My name is Abel Salazar and I am from the North of Mexico. I want to share with you my experience of watching the documentary “The Happy Movie”. While watching it, you laugh, cry and learn many things about life. Everyone in this world aspires to be happy but sometimes we may lose ourselves in the search for it.
Who could define happiness? Or how can we get happiness? These are questions that sound easy to be resolved, but in reality they are very hard to answer. The documentary helps us to find some clues. Last Friday, February 1st, members of WYA, and the coordinators in Latin America met to watch an interesting documentary. I had the opportunity of attending this meeting, which helped all of us since we exchanged points of views and learned about happiness among people from different parts of Mexico and from other countries in Latin America.
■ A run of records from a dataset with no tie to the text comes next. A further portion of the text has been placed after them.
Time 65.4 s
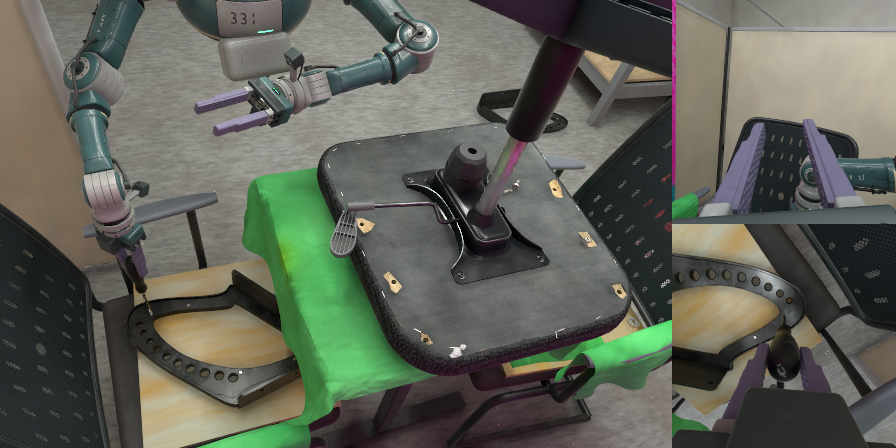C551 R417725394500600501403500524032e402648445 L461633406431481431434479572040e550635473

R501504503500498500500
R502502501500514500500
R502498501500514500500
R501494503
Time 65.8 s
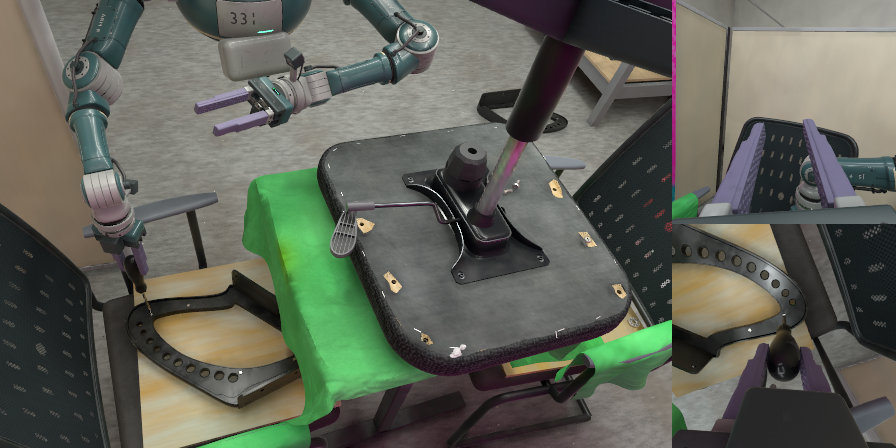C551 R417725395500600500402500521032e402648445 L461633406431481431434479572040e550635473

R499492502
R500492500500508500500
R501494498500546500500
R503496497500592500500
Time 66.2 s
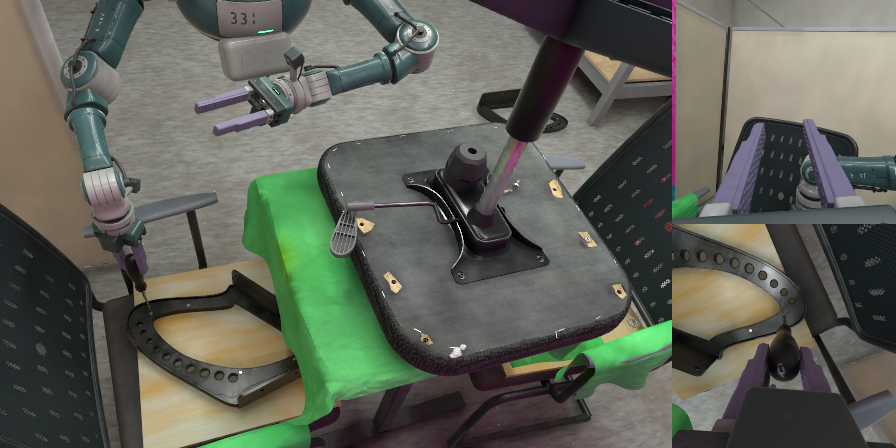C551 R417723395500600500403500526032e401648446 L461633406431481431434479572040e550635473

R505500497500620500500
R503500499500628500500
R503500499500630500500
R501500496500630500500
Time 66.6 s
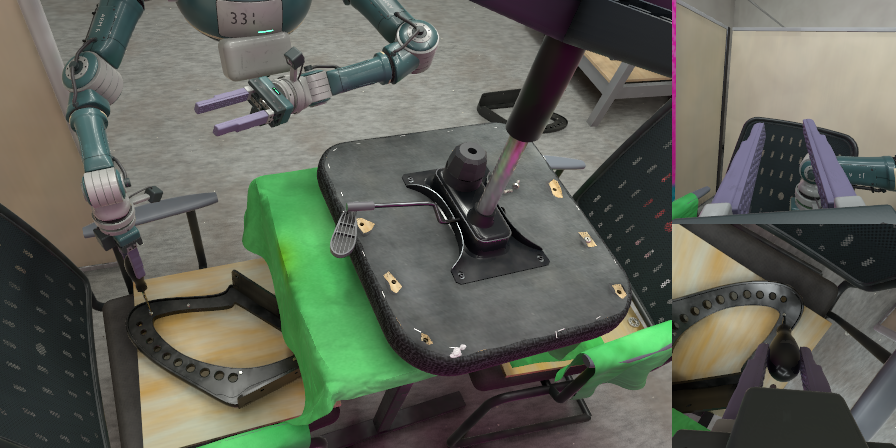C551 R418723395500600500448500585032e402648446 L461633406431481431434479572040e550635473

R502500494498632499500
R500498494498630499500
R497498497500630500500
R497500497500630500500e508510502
Talking about this highly recommendable documentary, it helps to clarify the vision of what happiness really is. Sometimes we buy a car or a house, or an iPod, a computer, or any other material object hoping it will increase our happiness. But, with the documentary, I realized that happiness is not something you can easily buy, but it can be given through someone else. It became clearer for me through a metaphor someone shared: happiness is like when it rains and you put your hands together to catch the raindrops and they start filling with water with some difficulty, I think happiness is like this, because despite having many ways to get it, many drops can get away as many moments of happiness that get away, not because we want it that way but because it simply happens.
I learned that happiness comes more easily to people living detached from material things, and that sometimes people in developed countries find it harder to achieve.
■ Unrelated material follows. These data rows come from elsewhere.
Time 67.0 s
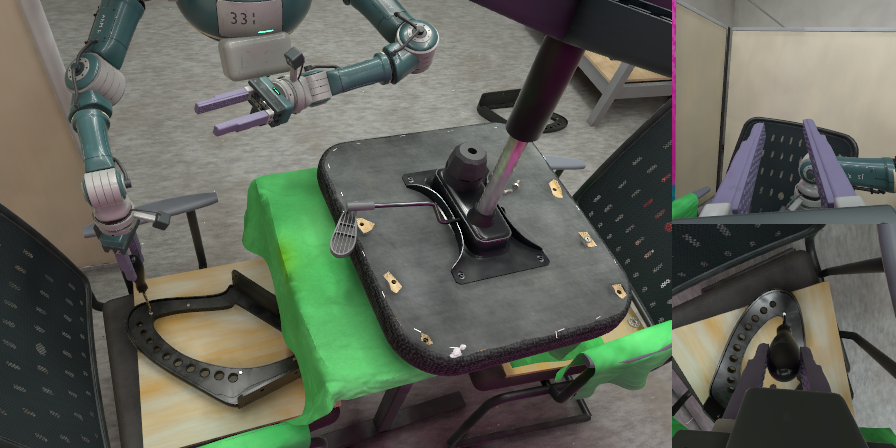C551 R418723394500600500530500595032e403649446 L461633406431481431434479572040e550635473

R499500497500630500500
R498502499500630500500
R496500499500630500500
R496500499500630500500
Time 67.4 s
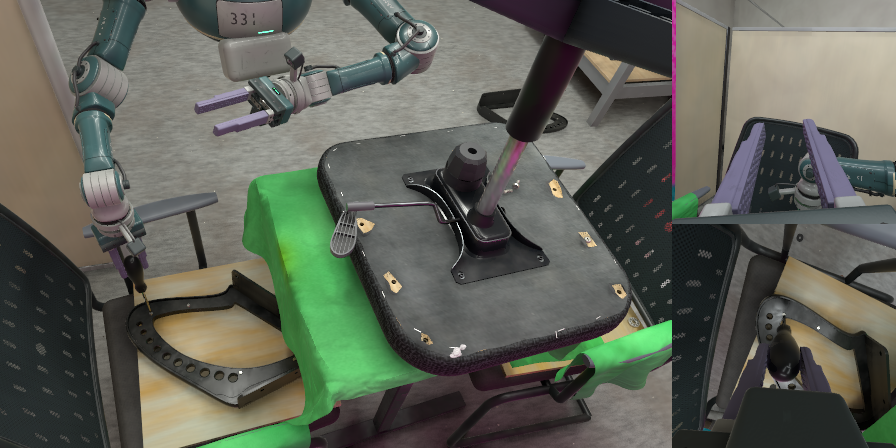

Several examples were shown about how happiness is originated and developed within family. For it is in the family that you learn to have fun, play, and develop relationships with people who are different to you, in other words, within the family you learn to respect others and to know yourself as a person and therefore to respect your dignity.
It would be a nice idea if every person could make a list of the things, people or circumstances which make them happy and which ones don’t, and then maybe publish it on a social media website to share it with others. Although that could become a very difficult task, to define “what makes me happy?” or “how can I reach happiness”, these are questions that will be somehow solved during our lives. Today, however, I want to give you a clue. You will find happiness in the small things, in the most ordinary moments of your life, in the conversation between classes with your classmates, on Sundays with your cousins and family, going to the movies with your friends, all together in the memories and anecdotes that you build every day. That is why it is very important that we act always with coherence and congruence, so that every moment you live may be a nice memory.
I hope another WYA activity can be carried out soon, because I met many people with whom I could identify myself and spent one of those evenings that I will remember, and that when I think of it in the future, I will feel very happy of having been there instead of someplace else. It felt like being with family. I certainly recommend going to the activities organized by WYA. They are really enjoyable.
Remember, being happy has no economic price.
By Abel Salazar Acosta, WYA member from Mexico.